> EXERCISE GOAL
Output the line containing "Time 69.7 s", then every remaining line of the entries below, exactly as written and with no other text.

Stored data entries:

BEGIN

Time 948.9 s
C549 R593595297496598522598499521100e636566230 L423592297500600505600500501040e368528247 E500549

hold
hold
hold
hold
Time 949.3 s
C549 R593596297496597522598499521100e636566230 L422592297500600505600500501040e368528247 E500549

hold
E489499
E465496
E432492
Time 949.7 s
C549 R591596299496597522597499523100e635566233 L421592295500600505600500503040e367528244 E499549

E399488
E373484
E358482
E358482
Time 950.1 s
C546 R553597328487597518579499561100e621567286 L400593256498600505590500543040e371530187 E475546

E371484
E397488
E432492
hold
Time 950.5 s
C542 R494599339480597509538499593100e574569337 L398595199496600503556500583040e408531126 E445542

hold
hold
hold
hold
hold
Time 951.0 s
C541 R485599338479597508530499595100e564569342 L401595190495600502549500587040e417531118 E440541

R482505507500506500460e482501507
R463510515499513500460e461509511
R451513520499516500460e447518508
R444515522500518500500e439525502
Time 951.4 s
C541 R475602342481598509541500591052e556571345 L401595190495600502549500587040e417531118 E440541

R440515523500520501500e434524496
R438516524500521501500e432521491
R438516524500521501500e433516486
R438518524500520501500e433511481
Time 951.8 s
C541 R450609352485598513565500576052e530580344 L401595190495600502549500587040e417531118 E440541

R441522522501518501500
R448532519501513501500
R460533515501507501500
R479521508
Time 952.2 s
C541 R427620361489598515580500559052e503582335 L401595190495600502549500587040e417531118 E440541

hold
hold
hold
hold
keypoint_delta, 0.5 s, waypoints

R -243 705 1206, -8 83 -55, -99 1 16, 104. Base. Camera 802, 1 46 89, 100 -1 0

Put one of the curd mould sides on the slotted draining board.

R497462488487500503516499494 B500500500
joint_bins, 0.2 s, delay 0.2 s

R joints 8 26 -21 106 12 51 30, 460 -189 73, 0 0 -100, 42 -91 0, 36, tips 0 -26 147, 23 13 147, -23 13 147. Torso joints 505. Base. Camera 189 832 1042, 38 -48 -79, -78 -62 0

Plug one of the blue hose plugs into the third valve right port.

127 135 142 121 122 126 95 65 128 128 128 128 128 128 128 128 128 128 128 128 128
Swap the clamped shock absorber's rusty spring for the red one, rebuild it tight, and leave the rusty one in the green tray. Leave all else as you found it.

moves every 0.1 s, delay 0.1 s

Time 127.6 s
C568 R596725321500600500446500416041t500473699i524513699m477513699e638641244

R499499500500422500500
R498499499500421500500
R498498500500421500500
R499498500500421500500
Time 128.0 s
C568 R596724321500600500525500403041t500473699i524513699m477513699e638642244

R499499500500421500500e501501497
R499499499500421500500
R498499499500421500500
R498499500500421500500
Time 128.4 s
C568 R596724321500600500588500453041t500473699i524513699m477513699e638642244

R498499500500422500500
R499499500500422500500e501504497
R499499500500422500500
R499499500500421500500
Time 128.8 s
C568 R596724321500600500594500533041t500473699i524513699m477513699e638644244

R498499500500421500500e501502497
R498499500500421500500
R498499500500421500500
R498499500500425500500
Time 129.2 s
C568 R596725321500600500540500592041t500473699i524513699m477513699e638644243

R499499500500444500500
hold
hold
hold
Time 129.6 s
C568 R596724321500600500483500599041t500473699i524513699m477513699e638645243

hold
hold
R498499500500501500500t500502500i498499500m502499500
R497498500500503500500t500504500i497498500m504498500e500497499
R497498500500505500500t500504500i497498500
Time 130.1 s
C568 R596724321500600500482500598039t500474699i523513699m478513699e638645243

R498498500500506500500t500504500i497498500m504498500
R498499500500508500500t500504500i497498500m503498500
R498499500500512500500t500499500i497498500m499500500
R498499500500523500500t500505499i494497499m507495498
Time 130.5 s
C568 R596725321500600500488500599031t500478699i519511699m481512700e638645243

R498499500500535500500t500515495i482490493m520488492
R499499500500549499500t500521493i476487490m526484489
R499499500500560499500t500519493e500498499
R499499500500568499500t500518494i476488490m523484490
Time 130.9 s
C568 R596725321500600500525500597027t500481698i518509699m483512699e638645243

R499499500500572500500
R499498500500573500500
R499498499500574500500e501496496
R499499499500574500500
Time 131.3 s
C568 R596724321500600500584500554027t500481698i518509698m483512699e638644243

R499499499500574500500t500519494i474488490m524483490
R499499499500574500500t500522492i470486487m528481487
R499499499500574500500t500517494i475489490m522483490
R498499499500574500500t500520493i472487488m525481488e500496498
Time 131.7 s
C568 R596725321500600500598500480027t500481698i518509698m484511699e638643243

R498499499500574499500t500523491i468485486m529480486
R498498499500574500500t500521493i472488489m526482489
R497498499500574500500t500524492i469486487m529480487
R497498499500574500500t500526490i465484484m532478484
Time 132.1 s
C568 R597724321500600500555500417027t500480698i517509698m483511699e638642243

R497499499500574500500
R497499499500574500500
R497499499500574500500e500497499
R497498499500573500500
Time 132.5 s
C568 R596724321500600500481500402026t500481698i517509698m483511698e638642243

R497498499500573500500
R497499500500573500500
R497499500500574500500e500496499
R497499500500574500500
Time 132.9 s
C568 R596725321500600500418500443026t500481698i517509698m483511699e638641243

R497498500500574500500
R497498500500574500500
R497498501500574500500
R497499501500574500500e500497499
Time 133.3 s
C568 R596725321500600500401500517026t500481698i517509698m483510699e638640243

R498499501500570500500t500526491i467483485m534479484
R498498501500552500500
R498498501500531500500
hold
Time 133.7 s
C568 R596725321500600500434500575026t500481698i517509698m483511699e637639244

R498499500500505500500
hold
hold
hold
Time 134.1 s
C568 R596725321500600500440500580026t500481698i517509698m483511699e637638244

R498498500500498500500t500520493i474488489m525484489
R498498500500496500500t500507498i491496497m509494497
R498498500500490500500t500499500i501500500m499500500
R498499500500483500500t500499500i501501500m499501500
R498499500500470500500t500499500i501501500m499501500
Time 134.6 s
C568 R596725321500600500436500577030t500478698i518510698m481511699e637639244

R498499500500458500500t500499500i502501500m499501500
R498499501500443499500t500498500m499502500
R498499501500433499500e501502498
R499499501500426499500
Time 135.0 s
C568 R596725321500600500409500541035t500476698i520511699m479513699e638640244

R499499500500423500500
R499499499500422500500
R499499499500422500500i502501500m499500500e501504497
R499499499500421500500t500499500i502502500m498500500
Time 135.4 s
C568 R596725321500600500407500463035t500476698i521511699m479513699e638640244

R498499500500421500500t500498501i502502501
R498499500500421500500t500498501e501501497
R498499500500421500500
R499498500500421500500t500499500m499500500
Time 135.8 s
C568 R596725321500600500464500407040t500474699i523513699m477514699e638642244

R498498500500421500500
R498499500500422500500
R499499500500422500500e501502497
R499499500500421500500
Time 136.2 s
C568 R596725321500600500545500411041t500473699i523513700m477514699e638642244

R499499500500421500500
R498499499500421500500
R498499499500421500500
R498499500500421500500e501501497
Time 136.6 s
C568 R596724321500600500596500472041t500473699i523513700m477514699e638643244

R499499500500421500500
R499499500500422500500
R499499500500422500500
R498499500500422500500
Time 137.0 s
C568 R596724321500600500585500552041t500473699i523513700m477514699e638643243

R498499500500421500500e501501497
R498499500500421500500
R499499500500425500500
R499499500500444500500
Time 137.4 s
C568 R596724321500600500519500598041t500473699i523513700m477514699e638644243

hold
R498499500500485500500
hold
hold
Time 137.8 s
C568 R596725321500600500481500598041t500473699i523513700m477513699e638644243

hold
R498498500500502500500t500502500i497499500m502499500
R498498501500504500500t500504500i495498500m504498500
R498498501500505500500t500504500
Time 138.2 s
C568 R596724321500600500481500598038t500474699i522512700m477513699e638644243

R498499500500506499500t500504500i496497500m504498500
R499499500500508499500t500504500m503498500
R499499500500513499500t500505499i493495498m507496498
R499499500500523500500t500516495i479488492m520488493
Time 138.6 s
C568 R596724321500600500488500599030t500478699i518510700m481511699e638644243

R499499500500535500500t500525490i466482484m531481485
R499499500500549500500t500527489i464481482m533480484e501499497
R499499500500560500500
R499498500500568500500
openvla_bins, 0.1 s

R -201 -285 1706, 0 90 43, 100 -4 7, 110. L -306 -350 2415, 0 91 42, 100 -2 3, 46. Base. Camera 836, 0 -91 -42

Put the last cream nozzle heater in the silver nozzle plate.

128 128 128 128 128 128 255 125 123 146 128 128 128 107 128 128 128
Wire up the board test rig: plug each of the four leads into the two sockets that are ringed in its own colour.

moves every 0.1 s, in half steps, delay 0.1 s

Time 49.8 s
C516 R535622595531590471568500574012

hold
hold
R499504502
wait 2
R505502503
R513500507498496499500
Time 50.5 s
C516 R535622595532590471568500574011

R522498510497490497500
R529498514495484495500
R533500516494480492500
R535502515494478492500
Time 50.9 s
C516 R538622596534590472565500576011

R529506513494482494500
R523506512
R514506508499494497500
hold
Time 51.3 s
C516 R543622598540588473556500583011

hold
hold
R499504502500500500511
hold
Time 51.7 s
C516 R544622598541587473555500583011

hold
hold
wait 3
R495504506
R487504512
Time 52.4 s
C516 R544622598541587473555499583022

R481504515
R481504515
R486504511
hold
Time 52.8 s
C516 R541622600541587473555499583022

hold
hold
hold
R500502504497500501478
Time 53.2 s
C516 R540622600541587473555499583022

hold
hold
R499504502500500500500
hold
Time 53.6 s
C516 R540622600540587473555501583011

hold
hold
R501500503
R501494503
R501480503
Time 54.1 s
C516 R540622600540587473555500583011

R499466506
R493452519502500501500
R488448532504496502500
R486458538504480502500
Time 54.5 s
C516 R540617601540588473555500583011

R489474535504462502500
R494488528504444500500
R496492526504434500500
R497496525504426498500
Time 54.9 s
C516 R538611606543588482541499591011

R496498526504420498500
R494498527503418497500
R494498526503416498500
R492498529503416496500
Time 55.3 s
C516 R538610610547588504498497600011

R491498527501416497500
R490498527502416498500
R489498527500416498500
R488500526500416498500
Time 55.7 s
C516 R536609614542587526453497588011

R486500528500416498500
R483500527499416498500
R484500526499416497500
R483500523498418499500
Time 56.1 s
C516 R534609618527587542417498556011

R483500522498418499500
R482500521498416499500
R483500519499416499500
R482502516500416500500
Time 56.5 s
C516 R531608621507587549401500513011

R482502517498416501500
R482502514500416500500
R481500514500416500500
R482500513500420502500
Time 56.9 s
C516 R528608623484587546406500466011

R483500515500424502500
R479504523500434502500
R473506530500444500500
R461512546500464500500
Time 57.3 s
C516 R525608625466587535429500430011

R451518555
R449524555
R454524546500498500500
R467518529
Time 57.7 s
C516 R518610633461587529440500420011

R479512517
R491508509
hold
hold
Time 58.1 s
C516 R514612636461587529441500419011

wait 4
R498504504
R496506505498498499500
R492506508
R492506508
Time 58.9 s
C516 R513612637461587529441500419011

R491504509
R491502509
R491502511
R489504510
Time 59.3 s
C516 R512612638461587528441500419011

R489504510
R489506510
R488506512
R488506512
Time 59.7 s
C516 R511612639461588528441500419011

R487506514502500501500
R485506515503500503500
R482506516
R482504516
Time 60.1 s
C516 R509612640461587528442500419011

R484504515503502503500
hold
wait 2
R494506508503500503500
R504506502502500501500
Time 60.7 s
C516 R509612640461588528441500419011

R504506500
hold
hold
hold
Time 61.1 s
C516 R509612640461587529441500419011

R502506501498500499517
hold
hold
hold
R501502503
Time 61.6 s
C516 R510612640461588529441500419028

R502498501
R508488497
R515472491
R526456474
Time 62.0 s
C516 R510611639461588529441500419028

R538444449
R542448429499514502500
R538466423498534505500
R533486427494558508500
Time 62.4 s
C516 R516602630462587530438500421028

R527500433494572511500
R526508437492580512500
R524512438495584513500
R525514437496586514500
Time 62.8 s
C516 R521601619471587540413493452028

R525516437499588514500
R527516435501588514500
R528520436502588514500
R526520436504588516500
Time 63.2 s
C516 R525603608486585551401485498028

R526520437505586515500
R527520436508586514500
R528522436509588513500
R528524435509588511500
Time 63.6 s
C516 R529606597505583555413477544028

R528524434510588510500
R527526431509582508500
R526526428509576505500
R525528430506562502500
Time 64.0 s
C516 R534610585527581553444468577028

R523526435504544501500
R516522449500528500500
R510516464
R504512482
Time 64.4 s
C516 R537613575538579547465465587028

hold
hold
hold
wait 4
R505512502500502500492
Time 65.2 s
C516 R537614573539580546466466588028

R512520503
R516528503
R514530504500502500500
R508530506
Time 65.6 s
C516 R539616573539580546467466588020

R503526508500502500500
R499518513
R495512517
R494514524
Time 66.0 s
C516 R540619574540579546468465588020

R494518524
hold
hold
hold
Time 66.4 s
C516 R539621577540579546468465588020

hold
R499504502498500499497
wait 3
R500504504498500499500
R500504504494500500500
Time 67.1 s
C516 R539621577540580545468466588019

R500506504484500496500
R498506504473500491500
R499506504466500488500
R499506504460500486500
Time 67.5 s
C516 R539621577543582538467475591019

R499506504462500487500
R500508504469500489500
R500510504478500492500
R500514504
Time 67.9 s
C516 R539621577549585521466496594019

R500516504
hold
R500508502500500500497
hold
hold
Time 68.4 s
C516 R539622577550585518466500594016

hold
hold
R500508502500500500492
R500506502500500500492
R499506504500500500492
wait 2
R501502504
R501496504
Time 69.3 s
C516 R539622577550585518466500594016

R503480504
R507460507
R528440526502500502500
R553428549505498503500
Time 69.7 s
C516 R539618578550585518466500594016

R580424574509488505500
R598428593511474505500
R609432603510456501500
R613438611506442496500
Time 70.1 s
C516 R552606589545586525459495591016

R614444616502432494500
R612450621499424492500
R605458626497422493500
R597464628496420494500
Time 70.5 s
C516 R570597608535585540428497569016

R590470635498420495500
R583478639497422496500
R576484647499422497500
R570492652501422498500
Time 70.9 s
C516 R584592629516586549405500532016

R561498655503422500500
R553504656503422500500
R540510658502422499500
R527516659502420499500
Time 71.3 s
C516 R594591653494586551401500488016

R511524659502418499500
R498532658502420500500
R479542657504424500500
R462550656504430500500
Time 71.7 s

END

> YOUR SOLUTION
Time 69.7 s
C516 R539618578550585518466500594016

R580424574509488505500
R598428593511474505500
R609432603510456501500
R613438611506442496500
Time 70.1 s
C516 R552606589545586525459495591016

R614444616502432494500
R612450621499424492500
R605458626497422493500
R597464628496420494500
Time 70.5 s
C516 R570597608535585540428497569016

R590470635498420495500
R583478639497422496500
R576484647499422497500
R570492652501422498500
Time 70.9 s
C516 R584592629516586549405500532016

R561498655503422500500
R553504656503422500500
R540510658502422499500
R527516659502420499500
Time 71.3 s
C516 R594591653494586551401500488016

R511524659502418499500
R498532658502420500500
R479542657504424500500
R462550656504430500500
Time 71.7 s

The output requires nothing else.